網棚だ。地下鉄で、頭上の網棚に、ゲラが入った袋をさっと置いてしまった。普段は絶対にそんなことはしない。網棚に何かを置くなんて、しかも仕事の大切なものを置いてそのまま降りてしまうなんて、そんなマンガみたいなミス、これまでに1度もしたことがない。

時計を見る。取材まであと25分。取材先はここから徒歩で7、8分。私は踵を返して、地下鉄の駅に走った。

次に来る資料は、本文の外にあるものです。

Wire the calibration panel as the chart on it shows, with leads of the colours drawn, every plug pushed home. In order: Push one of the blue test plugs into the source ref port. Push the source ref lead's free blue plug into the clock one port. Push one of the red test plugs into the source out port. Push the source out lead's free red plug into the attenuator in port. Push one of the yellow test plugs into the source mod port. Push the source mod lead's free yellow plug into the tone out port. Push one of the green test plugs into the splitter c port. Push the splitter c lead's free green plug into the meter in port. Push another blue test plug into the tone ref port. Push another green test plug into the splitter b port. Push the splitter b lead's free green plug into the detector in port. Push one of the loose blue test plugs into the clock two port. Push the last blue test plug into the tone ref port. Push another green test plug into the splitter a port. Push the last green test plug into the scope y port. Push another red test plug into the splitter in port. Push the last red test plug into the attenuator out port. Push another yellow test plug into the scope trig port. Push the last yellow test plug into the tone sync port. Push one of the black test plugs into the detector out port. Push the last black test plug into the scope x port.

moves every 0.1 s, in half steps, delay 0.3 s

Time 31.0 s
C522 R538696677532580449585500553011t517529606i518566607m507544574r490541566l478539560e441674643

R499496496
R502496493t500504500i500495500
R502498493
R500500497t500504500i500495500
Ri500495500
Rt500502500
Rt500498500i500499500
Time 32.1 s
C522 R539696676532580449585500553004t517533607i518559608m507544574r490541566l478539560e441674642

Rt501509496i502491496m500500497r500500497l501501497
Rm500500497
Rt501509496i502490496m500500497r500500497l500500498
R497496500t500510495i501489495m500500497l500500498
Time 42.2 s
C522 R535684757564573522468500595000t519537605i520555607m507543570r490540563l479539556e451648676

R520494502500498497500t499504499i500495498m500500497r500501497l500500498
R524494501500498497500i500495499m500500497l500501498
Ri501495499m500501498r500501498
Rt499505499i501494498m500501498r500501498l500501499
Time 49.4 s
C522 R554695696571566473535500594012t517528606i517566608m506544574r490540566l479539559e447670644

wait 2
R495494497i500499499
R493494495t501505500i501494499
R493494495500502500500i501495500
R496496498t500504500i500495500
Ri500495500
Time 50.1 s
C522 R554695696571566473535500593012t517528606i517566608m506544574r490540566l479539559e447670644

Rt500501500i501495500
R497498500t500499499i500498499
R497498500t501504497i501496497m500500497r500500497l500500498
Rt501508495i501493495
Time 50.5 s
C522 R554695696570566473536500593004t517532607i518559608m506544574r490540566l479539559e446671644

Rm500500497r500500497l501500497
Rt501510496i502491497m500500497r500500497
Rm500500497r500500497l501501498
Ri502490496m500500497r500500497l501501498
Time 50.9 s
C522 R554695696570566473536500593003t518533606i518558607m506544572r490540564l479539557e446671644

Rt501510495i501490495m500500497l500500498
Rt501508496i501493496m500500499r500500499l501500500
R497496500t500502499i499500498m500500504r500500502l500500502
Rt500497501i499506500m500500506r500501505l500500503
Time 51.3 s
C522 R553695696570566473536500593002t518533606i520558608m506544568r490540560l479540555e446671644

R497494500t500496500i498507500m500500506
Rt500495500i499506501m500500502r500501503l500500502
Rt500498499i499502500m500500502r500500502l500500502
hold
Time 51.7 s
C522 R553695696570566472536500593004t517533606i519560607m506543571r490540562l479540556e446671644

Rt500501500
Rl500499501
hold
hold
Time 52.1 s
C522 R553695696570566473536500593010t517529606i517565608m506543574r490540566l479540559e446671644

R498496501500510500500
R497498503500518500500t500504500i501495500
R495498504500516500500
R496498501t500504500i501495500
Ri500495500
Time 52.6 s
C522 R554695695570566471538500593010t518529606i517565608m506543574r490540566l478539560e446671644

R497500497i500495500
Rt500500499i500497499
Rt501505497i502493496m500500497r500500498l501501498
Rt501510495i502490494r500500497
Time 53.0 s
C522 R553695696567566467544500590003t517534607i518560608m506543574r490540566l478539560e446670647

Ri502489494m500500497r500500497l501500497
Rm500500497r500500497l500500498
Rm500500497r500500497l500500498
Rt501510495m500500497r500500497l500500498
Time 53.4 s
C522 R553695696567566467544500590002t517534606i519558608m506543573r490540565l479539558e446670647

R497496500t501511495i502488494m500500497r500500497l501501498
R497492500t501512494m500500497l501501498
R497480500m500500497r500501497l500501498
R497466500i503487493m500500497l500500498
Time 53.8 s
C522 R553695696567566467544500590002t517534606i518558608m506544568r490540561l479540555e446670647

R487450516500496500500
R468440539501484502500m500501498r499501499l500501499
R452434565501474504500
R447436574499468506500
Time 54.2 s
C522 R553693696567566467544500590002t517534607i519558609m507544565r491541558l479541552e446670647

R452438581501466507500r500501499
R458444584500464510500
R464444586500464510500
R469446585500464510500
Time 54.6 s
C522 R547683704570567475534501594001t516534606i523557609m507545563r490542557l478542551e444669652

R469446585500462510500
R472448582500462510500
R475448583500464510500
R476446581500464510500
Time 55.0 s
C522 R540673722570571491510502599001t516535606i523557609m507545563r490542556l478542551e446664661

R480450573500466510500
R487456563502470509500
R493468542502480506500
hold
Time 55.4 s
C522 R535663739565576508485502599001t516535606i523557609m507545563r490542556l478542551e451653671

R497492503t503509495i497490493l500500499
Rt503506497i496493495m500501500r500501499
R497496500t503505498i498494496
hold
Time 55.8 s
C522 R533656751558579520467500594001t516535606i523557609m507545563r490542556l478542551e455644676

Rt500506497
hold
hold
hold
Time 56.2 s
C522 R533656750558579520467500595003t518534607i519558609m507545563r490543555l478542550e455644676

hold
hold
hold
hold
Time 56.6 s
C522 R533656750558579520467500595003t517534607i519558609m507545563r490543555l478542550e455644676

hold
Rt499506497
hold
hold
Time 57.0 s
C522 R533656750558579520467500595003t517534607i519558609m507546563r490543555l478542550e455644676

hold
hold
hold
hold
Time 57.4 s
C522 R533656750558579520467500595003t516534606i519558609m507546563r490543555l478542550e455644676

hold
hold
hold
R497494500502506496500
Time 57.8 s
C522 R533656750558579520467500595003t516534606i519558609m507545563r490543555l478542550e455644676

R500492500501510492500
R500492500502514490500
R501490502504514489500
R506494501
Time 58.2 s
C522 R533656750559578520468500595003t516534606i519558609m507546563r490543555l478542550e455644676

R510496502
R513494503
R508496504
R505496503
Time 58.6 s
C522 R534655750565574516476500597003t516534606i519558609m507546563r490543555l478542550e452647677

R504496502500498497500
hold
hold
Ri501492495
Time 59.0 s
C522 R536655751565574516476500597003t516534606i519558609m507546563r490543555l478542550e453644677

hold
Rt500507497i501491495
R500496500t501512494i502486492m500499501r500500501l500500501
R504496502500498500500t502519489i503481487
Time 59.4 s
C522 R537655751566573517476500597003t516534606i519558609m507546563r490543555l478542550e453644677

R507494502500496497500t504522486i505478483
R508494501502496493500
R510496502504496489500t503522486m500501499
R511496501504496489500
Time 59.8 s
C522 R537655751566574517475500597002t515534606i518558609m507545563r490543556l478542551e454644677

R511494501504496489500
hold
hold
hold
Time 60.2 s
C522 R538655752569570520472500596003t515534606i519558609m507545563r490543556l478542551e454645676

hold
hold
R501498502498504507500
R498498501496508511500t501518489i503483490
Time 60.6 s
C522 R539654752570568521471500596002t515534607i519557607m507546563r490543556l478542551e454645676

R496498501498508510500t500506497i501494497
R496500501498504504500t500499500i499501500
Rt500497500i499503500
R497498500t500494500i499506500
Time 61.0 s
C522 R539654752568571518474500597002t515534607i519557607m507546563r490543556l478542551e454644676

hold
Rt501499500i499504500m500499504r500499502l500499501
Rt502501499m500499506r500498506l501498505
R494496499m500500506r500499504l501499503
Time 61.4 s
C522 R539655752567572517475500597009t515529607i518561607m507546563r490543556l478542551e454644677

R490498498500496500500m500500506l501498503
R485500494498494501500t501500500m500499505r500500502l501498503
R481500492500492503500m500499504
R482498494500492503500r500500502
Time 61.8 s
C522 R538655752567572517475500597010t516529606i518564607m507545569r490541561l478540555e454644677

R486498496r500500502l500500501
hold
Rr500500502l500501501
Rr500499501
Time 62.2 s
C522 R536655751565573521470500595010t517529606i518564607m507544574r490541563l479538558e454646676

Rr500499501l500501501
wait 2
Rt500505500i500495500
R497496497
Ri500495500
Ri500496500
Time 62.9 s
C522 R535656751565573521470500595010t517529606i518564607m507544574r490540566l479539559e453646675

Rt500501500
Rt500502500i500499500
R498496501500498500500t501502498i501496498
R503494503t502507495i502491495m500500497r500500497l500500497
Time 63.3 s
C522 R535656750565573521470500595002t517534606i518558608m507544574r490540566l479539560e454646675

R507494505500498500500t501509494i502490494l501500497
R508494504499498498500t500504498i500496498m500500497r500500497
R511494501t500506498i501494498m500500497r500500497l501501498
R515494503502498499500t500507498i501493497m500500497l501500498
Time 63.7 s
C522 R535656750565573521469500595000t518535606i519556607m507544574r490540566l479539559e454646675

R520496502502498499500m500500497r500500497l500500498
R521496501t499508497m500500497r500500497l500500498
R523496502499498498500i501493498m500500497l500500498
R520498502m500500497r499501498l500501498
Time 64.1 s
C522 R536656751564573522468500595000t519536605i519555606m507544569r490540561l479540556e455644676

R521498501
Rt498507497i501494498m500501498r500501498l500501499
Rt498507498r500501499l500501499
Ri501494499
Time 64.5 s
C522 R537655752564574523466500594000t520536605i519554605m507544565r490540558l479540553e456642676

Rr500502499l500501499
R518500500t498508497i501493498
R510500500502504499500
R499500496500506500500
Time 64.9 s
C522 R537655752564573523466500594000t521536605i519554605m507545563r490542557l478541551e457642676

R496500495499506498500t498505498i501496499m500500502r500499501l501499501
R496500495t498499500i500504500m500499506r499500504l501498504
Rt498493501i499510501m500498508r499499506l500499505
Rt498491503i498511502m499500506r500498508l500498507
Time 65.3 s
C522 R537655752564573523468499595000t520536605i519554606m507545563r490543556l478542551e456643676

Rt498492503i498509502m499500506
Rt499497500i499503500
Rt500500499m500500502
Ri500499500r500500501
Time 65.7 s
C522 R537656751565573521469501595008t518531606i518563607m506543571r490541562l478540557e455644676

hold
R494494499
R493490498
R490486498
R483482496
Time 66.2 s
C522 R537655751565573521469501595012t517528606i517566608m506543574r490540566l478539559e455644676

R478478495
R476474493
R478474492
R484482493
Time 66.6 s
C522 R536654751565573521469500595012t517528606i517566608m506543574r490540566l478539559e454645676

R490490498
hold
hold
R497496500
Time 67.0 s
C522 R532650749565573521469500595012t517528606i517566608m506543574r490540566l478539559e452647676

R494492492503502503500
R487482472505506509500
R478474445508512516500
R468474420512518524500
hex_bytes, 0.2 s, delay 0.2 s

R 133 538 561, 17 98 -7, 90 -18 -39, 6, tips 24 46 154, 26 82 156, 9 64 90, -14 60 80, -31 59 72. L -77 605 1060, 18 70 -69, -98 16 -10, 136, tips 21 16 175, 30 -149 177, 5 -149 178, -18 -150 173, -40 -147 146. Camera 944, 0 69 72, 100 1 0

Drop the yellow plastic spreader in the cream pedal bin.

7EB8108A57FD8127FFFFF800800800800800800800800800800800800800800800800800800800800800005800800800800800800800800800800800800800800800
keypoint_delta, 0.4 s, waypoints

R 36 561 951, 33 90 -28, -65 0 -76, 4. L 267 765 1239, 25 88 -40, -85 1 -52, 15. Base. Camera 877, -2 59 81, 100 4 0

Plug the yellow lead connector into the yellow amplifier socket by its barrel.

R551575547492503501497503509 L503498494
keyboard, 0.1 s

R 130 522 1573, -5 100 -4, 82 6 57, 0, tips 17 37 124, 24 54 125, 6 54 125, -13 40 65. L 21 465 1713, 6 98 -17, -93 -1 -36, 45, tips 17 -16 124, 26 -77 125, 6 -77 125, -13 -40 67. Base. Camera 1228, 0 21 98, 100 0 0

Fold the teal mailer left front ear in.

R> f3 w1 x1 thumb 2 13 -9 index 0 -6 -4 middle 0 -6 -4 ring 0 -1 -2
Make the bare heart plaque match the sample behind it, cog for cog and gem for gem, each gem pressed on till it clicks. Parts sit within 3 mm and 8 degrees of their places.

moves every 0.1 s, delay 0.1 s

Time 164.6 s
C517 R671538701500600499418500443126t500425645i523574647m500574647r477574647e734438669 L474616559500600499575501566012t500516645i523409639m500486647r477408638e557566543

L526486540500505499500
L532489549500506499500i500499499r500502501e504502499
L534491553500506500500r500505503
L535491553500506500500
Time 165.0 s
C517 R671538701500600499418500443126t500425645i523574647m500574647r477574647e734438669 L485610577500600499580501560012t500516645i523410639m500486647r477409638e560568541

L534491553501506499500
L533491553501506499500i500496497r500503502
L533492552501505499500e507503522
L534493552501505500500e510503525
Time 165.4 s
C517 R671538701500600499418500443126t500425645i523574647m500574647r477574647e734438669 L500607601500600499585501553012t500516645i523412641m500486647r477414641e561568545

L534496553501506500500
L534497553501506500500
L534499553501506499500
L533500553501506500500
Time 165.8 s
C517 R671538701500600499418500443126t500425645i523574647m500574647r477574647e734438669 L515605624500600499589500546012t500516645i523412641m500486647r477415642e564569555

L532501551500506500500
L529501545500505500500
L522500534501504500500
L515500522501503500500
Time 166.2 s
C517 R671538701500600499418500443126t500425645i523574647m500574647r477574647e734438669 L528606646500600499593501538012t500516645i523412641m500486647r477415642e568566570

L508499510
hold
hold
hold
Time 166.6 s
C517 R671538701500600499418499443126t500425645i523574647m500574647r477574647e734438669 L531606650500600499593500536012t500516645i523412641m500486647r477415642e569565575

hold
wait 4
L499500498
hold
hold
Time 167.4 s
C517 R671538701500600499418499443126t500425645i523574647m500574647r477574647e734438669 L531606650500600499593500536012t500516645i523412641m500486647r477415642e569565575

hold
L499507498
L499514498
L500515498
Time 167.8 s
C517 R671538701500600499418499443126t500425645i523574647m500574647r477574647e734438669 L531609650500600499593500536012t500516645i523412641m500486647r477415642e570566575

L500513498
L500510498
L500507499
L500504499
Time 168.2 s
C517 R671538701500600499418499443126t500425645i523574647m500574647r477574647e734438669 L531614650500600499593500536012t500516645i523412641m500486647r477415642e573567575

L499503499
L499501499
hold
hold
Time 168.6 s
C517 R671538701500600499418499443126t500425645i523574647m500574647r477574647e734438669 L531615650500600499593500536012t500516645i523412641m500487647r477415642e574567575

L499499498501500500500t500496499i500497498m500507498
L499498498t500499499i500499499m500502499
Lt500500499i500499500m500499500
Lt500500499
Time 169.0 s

「あの、すみません、忘れ物を! 10分くらい前に出た電車の網棚に、仕事の重要な書類が入った大きな封筒を置いて降りてしまいました。次の駅で、駅員さんに調べていただくことはできませんか?」

「え? 忘れ物ですか? 電車が正確にわかれば、そういうことができる可能性はあるけどねえ……。どこの駅も忙しいから、終点で回収されるのを待っていただくことになるかもしれません。どれ、とりあえず届いているか、遺失物センターに訊いてみましょうか。降りた電車の時間と行先、何号車かわかりますか?」

私は震える手で時刻表を検索し、さっきまで乗っていた電車を特定すると伝えた。駅員さんは親切に電話をかけてくれたけれど、すぐに首を振る。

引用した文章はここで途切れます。